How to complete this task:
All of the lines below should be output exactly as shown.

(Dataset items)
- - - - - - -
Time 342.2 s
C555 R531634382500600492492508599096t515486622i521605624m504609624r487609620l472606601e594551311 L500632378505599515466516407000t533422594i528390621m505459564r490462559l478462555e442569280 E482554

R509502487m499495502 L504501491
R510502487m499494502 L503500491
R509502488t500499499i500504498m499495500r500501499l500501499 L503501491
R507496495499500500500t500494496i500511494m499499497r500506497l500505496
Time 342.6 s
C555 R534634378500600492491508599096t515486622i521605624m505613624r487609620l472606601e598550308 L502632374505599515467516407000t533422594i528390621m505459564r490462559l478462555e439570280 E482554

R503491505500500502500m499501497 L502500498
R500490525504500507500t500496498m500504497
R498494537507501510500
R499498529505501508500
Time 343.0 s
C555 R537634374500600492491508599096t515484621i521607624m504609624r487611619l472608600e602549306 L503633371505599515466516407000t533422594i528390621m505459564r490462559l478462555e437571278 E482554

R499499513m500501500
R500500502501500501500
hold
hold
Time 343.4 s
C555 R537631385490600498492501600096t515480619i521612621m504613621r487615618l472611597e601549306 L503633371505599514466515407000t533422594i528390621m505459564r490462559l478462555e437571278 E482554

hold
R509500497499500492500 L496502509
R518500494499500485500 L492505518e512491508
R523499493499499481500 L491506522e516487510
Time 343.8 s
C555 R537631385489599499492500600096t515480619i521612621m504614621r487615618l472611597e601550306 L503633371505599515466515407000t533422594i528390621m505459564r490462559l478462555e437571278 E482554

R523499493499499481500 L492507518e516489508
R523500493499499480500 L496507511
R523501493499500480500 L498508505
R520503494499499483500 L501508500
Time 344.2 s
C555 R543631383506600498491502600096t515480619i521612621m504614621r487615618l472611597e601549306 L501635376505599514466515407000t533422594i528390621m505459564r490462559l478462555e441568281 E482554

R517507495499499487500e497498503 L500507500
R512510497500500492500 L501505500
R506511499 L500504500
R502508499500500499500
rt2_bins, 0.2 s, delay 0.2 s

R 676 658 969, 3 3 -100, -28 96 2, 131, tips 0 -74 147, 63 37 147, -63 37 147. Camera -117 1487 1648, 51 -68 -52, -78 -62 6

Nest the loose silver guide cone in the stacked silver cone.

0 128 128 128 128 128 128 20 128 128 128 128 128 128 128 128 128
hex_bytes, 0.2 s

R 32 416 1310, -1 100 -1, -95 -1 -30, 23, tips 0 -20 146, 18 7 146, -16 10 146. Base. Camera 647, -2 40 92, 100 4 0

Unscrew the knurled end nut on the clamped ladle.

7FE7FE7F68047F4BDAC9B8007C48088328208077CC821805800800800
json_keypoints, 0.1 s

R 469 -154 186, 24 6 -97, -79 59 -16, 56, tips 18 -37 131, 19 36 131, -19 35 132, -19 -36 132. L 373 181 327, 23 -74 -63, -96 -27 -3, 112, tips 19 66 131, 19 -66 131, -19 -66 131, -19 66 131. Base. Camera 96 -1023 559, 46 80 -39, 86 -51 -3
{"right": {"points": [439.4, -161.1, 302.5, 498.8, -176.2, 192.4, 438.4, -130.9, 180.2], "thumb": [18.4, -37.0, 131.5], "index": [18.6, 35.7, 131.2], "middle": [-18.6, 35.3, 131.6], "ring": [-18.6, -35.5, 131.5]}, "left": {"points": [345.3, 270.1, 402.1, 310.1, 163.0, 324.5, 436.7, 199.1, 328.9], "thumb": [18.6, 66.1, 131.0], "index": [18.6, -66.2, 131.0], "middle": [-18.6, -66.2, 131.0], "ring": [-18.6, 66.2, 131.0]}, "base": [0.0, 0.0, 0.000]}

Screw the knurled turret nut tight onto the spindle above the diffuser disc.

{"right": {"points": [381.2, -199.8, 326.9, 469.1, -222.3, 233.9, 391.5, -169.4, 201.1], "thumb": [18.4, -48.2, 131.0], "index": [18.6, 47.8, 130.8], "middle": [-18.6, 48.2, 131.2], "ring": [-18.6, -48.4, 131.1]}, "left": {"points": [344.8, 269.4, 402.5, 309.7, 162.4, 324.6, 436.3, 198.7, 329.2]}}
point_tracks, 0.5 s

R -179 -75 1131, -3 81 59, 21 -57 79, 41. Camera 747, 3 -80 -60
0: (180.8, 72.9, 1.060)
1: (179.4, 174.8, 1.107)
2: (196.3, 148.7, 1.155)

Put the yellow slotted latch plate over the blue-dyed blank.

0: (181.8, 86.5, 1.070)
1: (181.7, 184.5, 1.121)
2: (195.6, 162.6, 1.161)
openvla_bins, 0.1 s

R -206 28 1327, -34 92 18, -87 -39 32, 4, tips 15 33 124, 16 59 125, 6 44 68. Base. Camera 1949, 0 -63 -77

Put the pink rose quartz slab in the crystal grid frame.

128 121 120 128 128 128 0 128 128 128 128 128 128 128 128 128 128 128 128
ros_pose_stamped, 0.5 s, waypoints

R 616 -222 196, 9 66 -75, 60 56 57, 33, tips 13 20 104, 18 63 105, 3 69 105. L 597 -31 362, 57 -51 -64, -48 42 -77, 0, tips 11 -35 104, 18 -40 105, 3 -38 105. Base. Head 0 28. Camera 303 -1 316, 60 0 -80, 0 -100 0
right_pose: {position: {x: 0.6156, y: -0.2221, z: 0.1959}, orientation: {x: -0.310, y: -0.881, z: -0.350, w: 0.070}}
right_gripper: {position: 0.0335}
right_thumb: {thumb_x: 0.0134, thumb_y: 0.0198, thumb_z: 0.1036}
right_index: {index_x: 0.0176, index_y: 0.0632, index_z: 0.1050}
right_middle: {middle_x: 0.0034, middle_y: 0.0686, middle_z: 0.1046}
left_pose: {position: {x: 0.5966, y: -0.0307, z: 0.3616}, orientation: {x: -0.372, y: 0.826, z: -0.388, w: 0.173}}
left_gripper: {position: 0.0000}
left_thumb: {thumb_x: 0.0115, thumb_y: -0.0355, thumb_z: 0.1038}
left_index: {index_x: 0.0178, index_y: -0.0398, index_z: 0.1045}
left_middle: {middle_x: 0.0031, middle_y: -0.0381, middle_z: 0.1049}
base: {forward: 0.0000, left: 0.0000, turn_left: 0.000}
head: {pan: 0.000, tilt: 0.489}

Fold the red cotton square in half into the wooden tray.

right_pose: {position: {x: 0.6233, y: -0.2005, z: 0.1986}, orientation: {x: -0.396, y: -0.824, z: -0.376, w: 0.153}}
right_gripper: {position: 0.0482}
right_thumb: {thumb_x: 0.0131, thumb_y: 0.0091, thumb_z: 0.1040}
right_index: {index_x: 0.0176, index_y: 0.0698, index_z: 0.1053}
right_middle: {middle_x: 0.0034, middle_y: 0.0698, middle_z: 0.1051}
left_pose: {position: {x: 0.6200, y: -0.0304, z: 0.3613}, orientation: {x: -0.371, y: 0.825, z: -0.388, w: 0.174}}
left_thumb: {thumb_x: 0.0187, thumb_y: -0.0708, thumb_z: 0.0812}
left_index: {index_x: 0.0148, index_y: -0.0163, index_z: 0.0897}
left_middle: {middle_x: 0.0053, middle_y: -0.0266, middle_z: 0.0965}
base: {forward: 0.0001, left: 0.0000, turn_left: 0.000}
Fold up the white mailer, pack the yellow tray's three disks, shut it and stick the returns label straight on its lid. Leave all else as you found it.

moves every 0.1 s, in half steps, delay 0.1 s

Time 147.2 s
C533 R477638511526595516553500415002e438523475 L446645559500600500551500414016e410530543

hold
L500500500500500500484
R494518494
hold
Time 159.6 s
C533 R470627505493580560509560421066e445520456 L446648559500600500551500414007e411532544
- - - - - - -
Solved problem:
Time 342.2 s
C555 R531634382500600492492508599096t515486622i521605624m504609624r487609620l472606601e594551311 L500632378505599515466516407000t533422594i528390621m505459564r490462559l478462555e442569280 E482554

R509502487m499495502 L504501491
R510502487m499494502 L503500491
R509502488t500499499i500504498m499495500r500501499l500501499 L503501491
R507496495499500500500t500494496i500511494m499499497r500506497l500505496
Time 342.6 s
C555 R534634378500600492491508599096t515486622i521605624m505613624r487609620l472606601e598550308 L502632374505599515467516407000t533422594i528390621m505459564r490462559l478462555e439570280 E482554

R503491505500500502500m499501497 L502500498
R500490525504500507500t500496498m500504497
R498494537507501510500
R499498529505501508500
Time 343.0 s
C555 R537634374500600492491508599096t515484621i521607624m504609624r487611619l472608600e602549306 L503633371505599515466516407000t533422594i528390621m505459564r490462559l478462555e437571278 E482554

R499499513m500501500
R500500502501500501500
hold
hold
Time 343.4 s
C555 R537631385490600498492501600096t515480619i521612621m504613621r487615618l472611597e601549306 L503633371505599514466515407000t533422594i528390621m505459564r490462559l478462555e437571278 E482554

hold
R509500497499500492500 L496502509
R518500494499500485500 L492505518e512491508
R523499493499499481500 L491506522e516487510
Time 343.8 s
C555 R537631385489599499492500600096t515480619i521612621m504614621r487615618l472611597e601550306 L503633371505599515466515407000t533422594i528390621m505459564r490462559l478462555e437571278 E482554

R523499493499499481500 L492507518e516489508
R523500493499499480500 L496507511
R523501493499500480500 L498508505
R520503494499499483500 L501508500
Time 344.2 s
C555 R543631383506600498491502600096t515480619i521612621m504614621r487615618l472611597e601549306 L501635376505599514466515407000t533422594i528390621m505459564r490462559l478462555e441568281 E482554

R517507495499499487500e497498503 L500507500
R512510497500500492500 L501505500
R506511499 L500504500
R502508499500500499500
rt2_bins, 0.2 s, delay 0.2 s

R 676 658 969, 3 3 -100, -28 96 2, 131, tips 0 -74 147, 63 37 147, -63 37 147. Camera -117 1487 1648, 51 -68 -52, -78 -62 6

Nest the loose silver guide cone in the stacked silver cone.

0 128 128 128 128 128 128 20 128 128 128 128 128 128 128 128 128
hex_bytes, 0.2 s

R 32 416 1310, -1 100 -1, -95 -1 -30, 23, tips 0 -20 146, 18 7 146, -16 10 146. Base. Camera 647, -2 40 92, 100 4 0

Unscrew the knurled end nut on the clamped ladle.

7FE7FE7F68047F4BDAC9B8007C48088328208077CC821805800800800
json_keypoints, 0.1 s

R 469 -154 186, 24 6 -97, -79 59 -16, 56, tips 18 -37 131, 19 36 131, -19 35 132, -19 -36 132. L 373 181 327, 23 -74 -63, -96 -27 -3, 112, tips 19 66 131, 19 -66 131, -19 -66 131, -19 66 131. Base. Camera 96 -1023 559, 46 80 -39, 86 -51 -3
{"right": {"points": [439.4, -161.1, 302.5, 498.8, -176.2, 192.4, 438.4, -130.9, 180.2], "thumb": [18.4, -37.0, 131.5], "index": [18.6, 35.7, 131.2], "middle": [-18.6, 35.3, 131.6], "ring": [-18.6, -35.5, 131.5]}, "left": {"points": [345.3, 270.1, 402.1, 310.1, 163.0, 324.5, 436.7, 199.1, 328.9], "thumb": [18.6, 66.1, 131.0], "index": [18.6, -66.2, 131.0], "middle": [-18.6, -66.2, 131.0], "ring": [-18.6, 66.2, 131.0]}, "base": [0.0, 0.0, 0.000]}

Screw the knurled turret nut tight onto the spindle above the diffuser disc.

{"right": {"points": [381.2, -199.8, 326.9, 469.1, -222.3, 233.9, 391.5, -169.4, 201.1], "thumb": [18.4, -48.2, 131.0], "index": [18.6, 47.8, 130.8], "middle": [-18.6, 48.2, 131.2], "ring": [-18.6, -48.4, 131.1]}, "left": {"points": [344.8, 269.4, 402.5, 309.7, 162.4, 324.6, 436.3, 198.7, 329.2]}}
point_tracks, 0.5 s

R -179 -75 1131, -3 81 59, 21 -57 79, 41. Camera 747, 3 -80 -60
0: (180.8, 72.9, 1.060)
1: (179.4, 174.8, 1.107)
2: (196.3, 148.7, 1.155)

Put the yellow slotted latch plate over the blue-dyed blank.

0: (181.8, 86.5, 1.070)
1: (181.7, 184.5, 1.121)
2: (195.6, 162.6, 1.161)
openvla_bins, 0.1 s

R -206 28 1327, -34 92 18, -87 -39 32, 4, tips 15 33 124, 16 59 125, 6 44 68. Base. Camera 1949, 0 -63 -77

Put the pink rose quartz slab in the crystal grid frame.

128 121 120 128 128 128 0 128 128 128 128 128 128 128 128 128 128 128 128
ros_pose_stamped, 0.5 s, waypoints

R 616 -222 196, 9 66 -75, 60 56 57, 33, tips 13 20 104, 18 63 105, 3 69 105. L 597 -31 362, 57 -51 -64, -48 42 -77, 0, tips 11 -35 104, 18 -40 105, 3 -38 105. Base. Head 0 28. Camera 303 -1 316, 60 0 -80, 0 -100 0
right_pose: {position: {x: 0.6156, y: -0.2221, z: 0.1959}, orientation: {x: -0.310, y: -0.881, z: -0.350, w: 0.070}}
right_gripper: {position: 0.0335}
right_thumb: {thumb_x: 0.0134, thumb_y: 0.0198, thumb_z: 0.1036}
right_index: {index_x: 0.0176, index_y: 0.0632, index_z: 0.1050}
right_middle: {middle_x: 0.0034, middle_y: 0.0686, middle_z: 0.1046}
left_pose: {position: {x: 0.5966, y: -0.0307, z: 0.3616}, orientation: {x: -0.372, y: 0.826, z: -0.388, w: 0.173}}
left_gripper: {position: 0.0000}
left_thumb: {thumb_x: 0.0115, thumb_y: -0.0355, thumb_z: 0.1038}
left_index: {index_x: 0.0178, index_y: -0.0398, index_z: 0.1045}
left_middle: {middle_x: 0.0031, middle_y: -0.0381, middle_z: 0.1049}
base: {forward: 0.0000, left: 0.0000, turn_left: 0.000}
head: {pan: 0.000, tilt: 0.489}

Fold the red cotton square in half into the wooden tray.

right_pose: {position: {x: 0.6233, y: -0.2005, z: 0.1986}, orientation: {x: -0.396, y: -0.824, z: -0.376, w: 0.153}}
right_gripper: {position: 0.0482}
right_thumb: {thumb_x: 0.0131, thumb_y: 0.0091, thumb_z: 0.1040}
right_index: {index_x: 0.0176, index_y: 0.0698, index_z: 0.1053}
right_middle: {middle_x: 0.0034, middle_y: 0.0698, middle_z: 0.1051}
left_pose: {position: {x: 0.6200, y: -0.0304, z: 0.3613}, orientation: {x: -0.371, y: 0.825, z: -0.388, w: 0.174}}
left_thumb: {thumb_x: 0.0187, thumb_y: -0.0708, thumb_z: 0.0812}
left_index: {index_x: 0.0148, index_y: -0.0163, index_z: 0.0897}
left_middle: {middle_x: 0.0053, middle_y: -0.0266, middle_z: 0.0965}
base: {forward: 0.0001, left: 0.0000, turn_left: 0.000}
Fold up the white mailer, pack the yellow tray's three disks, shut it and stick the returns label straight on its lid. Leave all else as you found it.

moves every 0.1 s, in half steps, delay 0.1 s

Time 147.2 s
C533 R477638511526595516553500415002e438523475 L446645559500600500551500414016e410530543

hold
L500500500500500500484
R494518494
hold
Time 159.6 s
C533 R470627505493580560509560421066e445520456 L446648559500600500551500414007e411532544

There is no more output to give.